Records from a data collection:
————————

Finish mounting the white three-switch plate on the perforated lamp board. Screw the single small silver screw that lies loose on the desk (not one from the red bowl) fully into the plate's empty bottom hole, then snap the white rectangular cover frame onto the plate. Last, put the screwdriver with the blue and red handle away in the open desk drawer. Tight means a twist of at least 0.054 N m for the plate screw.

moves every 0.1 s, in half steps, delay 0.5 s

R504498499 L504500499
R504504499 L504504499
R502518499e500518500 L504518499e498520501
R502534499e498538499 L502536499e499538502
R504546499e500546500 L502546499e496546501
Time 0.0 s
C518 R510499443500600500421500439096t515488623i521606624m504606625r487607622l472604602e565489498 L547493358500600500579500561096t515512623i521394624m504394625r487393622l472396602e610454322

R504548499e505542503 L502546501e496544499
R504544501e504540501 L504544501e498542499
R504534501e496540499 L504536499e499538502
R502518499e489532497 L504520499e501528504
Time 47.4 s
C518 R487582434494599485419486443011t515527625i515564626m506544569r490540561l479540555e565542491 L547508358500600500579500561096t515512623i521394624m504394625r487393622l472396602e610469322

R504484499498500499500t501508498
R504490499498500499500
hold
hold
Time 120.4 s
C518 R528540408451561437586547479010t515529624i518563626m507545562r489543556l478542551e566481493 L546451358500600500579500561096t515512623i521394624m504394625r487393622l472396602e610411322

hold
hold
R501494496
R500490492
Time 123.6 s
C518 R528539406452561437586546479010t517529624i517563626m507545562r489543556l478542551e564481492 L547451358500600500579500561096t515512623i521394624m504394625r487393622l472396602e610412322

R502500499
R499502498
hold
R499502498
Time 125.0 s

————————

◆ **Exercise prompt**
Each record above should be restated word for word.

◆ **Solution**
Finish mounting the white three-switch plate on the perforated lamp board. Screw the single small silver screw that lies loose on the desk (not one from the red bowl) fully into the plate's empty bottom hole, then snap the white rectangular cover frame onto the plate. Last, put the screwdriver with the blue and red handle away in the open desk drawer. Tight means a twist of at least 0.054 N m for the plate screw.

moves every 0.1 s, in half steps, delay 0.5 s

R504498499 L504500499
R504504499 L504504499
R502518499e500518500 L504518499e498520501
R502534499e498538499 L502536499e499538502
R504546499e500546500 L502546499e496546501
Time 0.0 s
C518 R510499443500600500421500439096t515488623i521606624m504606625r487607622l472604602e565489498 L547493358500600500579500561096t515512623i521394624m504394625r487393622l472396602e610454322

R504548499e505542503 L502546501e496544499
R504544501e504540501 L504544501e498542499
R504534501e496540499 L504536499e499538502
R502518499e489532497 L504520499e501528504
Time 47.4 s
C518 R487582434494599485419486443011t515527625i515564626m506544569r490540561l479540555e565542491 L547508358500600500579500561096t515512623i521394624m504394625r487393622l472396602e610469322

R504484499498500499500t501508498
R504490499498500499500
hold
hold
Time 120.4 s
C518 R528540408451561437586547479010t515529624i518563626m507545562r489543556l478542551e566481493 L546451358500600500579500561096t515512623i521394624m504394625r487393622l472396602e610411322

hold
hold
R501494496
R500490492
Time 123.6 s
C518 R528539406452561437586546479010t517529624i517563626m507545562r489543556l478542551e564481492 L547451358500600500579500561096t515512623i521394624m504394625r487393622l472396602e610412322

R502500499
R499502498
hold
R499502498
Time 125.0 s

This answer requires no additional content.